1 Conventional clock generator 2-1 ... 2-n output buffer 3-1 ... 3-n receiver 4 Original oscillation signal 5-1 ... 5-n Clock generator output signal 6-1 ... 6-n Between output buffer and receiver Pattern length 7 Clock generator of the present invention 8-1 ... 8-n Same delay output buffer 9 Receiver 10-1 ... 10-n Variable delay buffer 11 Comparator 12 Original oscillation signal 13-1 ... 13-n Variable delay buffer output signal 14-1 ... 14-n Clock generator output signal 15-1 ... 15-n Differential voltage signal 16-1 ... 16-n Pattern length between output buffer receivers 18 Signal at output buffer end 19,20,22,23 Voltage Voltage resistance 21, 24 NPN transistor 25 Current control resistor 26 PNP transistor 27 Time constant determination resistor 2 Time constant determining capacitor 29 Reverse current preventing diode 30 Operational amplifier 31 Difference voltage signal 32, 33, 34, 35 Reference voltage determining resistor 36, 37 Operational amplifier 38, 39, 40 Inverter 41, 42, 43 NAND circuit 44 Small delay output Buffer with control 45 Buffer with output control during delay 46 Buffer with large delay output control 47, 48, 49 Buffer enable terminal with output control

──────────────────────────────────────────────────続 き Continued on the front page (58) Field surveyed (Int.Cl. ⁷ , DB name) G06F 1/10 G01R 31/28

Claims (2)

(57) [Claims] An output buffer of a clock generator,
The pattern length up to the receiver connected to the output
Detected by the rising waveform of the reflected waveform of
Output timing for each output buffer
Control the skew between each receiver.
Clock generators that can be monitored at each output buffer end in the clock generator.

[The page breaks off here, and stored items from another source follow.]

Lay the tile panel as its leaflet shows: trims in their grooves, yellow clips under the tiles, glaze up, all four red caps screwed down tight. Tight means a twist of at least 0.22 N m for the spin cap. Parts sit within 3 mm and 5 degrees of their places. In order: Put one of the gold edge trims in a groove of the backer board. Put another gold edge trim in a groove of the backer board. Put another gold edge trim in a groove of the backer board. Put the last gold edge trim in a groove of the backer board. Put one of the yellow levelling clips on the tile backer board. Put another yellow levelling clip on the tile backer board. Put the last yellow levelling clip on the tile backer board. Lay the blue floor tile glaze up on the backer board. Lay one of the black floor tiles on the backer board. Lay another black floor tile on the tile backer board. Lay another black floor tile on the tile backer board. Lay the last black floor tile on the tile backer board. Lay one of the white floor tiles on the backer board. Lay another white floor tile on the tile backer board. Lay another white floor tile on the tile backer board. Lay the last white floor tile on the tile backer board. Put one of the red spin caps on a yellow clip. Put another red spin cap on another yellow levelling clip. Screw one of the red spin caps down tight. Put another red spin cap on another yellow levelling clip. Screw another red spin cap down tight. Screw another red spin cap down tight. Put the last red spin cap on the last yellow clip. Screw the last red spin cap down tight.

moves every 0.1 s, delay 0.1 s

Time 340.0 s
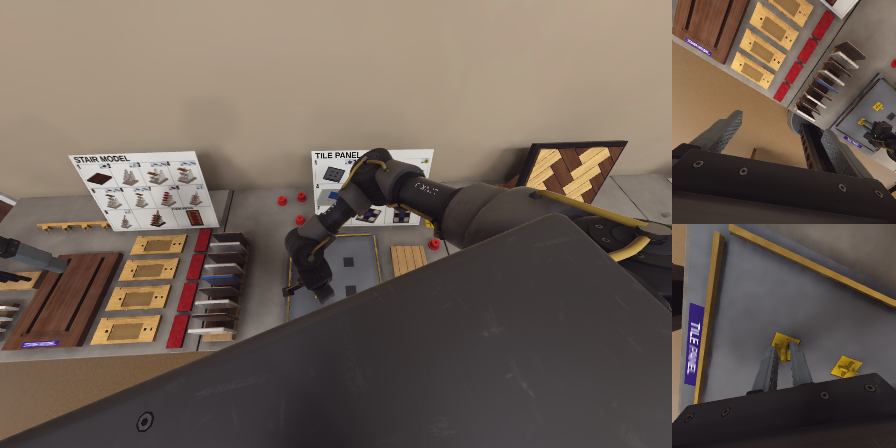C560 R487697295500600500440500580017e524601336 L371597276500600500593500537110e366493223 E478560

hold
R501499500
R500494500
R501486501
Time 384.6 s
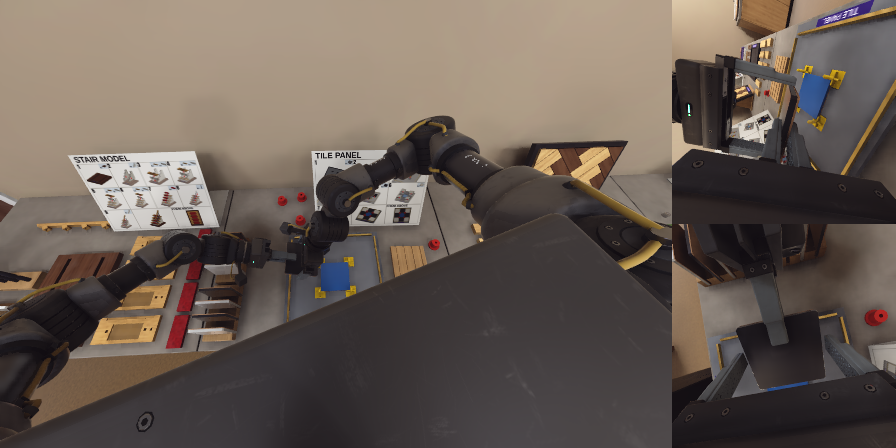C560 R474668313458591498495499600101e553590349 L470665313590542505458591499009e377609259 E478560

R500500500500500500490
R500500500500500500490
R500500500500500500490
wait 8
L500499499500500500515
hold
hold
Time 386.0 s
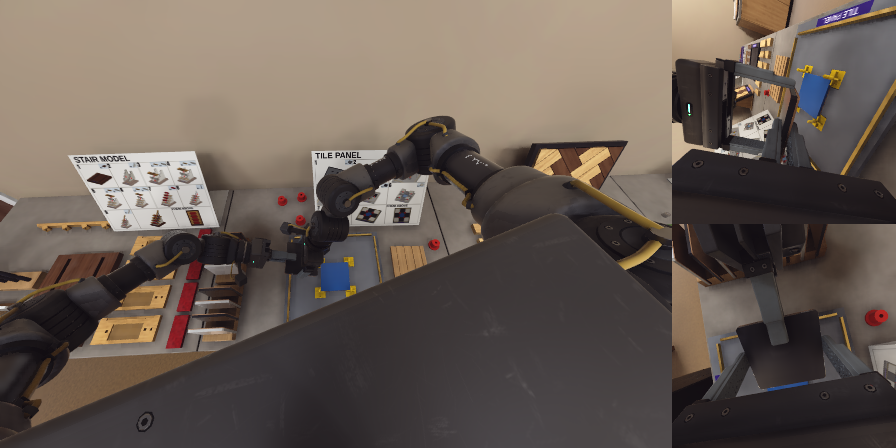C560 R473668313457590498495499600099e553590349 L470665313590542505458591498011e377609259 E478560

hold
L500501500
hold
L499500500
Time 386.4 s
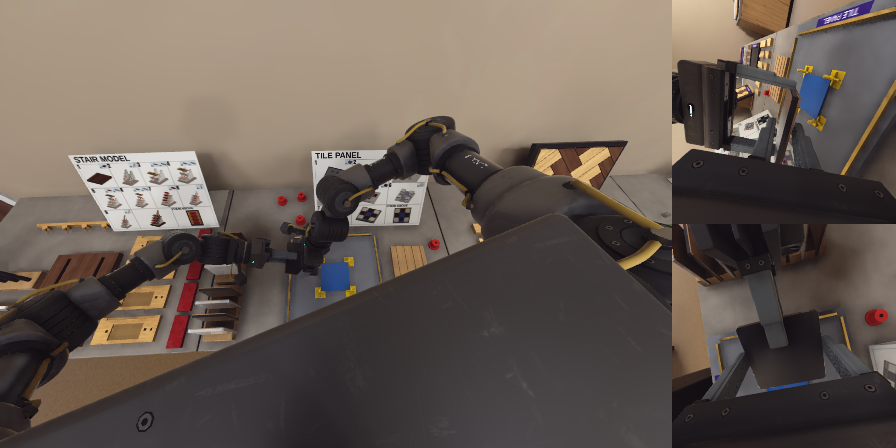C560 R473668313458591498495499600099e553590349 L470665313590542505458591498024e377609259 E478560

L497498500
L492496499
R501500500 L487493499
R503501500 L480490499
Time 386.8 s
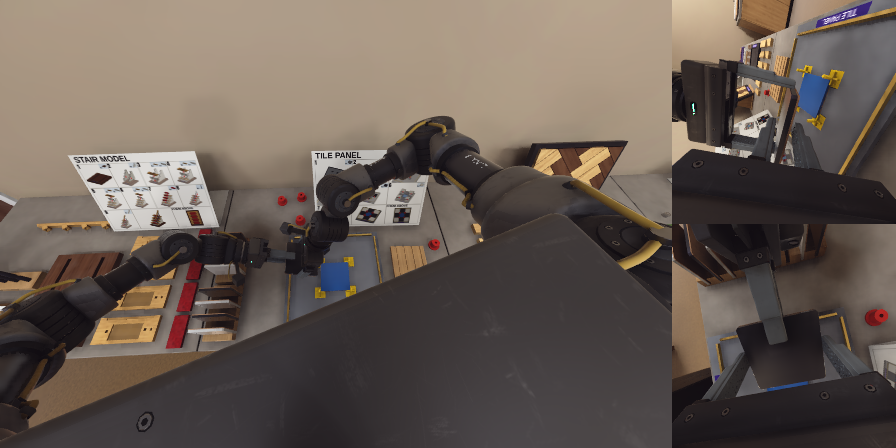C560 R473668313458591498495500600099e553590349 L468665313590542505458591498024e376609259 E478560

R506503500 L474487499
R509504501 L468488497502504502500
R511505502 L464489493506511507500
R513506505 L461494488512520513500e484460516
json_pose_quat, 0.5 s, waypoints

The rising waveform of the reflected waveform from each receiver end
Comparator for obtaining the pattern length difference, and the output voltage of each buffer by the difference voltage based on the comparison result
Variable delay buffer that can delay
Have the comparator to detect the rising edge of the oscillation signal to the clock generator
The first transistor is turned on when the signal rises, and the first transistor is turned on when a signal rising at the receiver end is detected.

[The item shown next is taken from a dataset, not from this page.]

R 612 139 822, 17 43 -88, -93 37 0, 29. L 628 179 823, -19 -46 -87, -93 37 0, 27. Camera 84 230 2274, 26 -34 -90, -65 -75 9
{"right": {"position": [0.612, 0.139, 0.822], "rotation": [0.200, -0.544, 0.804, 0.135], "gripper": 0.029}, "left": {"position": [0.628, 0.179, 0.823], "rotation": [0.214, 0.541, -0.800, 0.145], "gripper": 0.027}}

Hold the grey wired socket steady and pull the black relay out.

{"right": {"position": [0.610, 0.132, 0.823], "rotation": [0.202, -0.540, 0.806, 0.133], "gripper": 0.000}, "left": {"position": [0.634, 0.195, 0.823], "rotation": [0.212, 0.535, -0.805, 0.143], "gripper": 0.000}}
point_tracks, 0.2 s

A second transistor and a time difference for turning on the first and second transistors;
And a peak hold circuit that obtains a differential voltage according to the clock generator. 2. A variable delay buffer comprising : a plurality of operational amplifiers for comparing the differential voltage with a plurality of reference voltages to determine a level of the differential voltage; a plurality of delay buffers for assigning different delays to the original oscillation signal; The clock generator according to claim 1 , further comprising: a selection circuit that selects the delay buffer based on an output of the operational amplifier.